In terms of the test results, squid quite disappointed me. Before the test, I estimated that the best cache was varnish, followed by squid, then nginx, and finally apache. Now, squid is the worst. Later, I looked at the log file and found that the ratio between cache and no cache was not 1:2 in normal conditions, and the ratio between cache and no cache was even smaller under high pressure.

3, apache


[root@BlackGhost conf]# /usr/local/bin/webbench -c 100 -t 20 http://localhost/00/01/RwGowEtWvcQAAAAAAAAWHH0Rklg81.gif
Webbench - Simple Web Benchmark 1.5
Copyright (c) Radim Kolar 1997-2004, GPL Open Source Software.
Benchmarking: GET http://localhost/00/01/RwGowEtWvcQAAAAAAAAWHH0Rklg81.gif
100 clients, running 20 sec.
Speed=160890 pages/min, 15856005 bytes/sec.
Requests: 53630 susceed, 0 failed.

4, nginx


[root@BlackGhost conf]# /usr/local/bin/webbench -c 100 -t 20 http://localhost:10000/00/01/RwGowEtWvcQAAAAAAAAWHH0Rklg81.gif
Webbench - Simple Web Benchmark 1.5
Copyright (c) Radim Kolar 1997-2004, GPL Open Source Software.
Benchmarking: GET http://localhost:10000/00/01/RwGowEtWvcQAAAAAAAAWHH0Rklg81.gif
100 clients, running 20 sec.
Speed=304053 pages/min, 30121517 bytes/sec.
Requests: 101351 susceed, 0 failed.

From the above test results we can find that varnish > nginx > apache > squid, I think this result, the root of the expected result is a little different, because squid is a traditional file cache tool how can so bad, squid hit rate is low, I looked up on the Internet 1, a lot of people are like this, this may be the root of the personal configuration relationship, maybe the real master, can let squid play the maximum power

Varnish is a high-performance open source HTTP accelerator, which is generally used in combination with Nginx and Apache to build an efficient Web server.

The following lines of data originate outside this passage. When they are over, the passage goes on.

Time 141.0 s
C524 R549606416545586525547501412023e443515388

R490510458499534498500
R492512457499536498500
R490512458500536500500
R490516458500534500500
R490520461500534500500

One of the threads in Varnish that accepts the new HTTP connection begins to wait for the user, and if a new HTTP connection is made, it is always responsible for receiving and waking up one of the waiting threads.

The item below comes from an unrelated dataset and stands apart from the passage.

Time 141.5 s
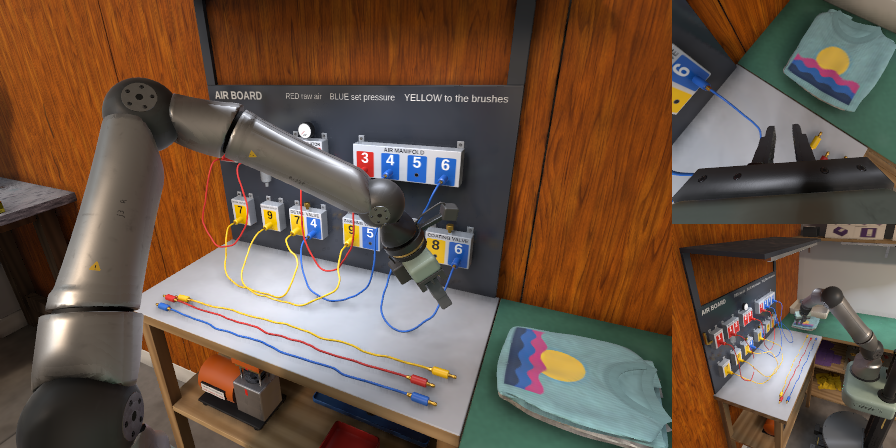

The Worker thread reads the URI requested by HTTP, looks for the existing object, and if it hits, returns and replies to the user. If it does not hit, you need to retrieve the requested content from the back-end server, store it in the cache, and then reply. Varnish creates a cache file of the appropriate size based on what you read to object.

According to the official statement, Varnish is a type cache HTTP reverse Dai. Varnish creates the cache file according to the request. If there is a timeout thread, it detects the lifetime of all object in the cache.

According to various data, Varnish is better than squid, Apache and so on in handling Web requests. Using Varnish can greatly improve your web server and reduce the load of Web server.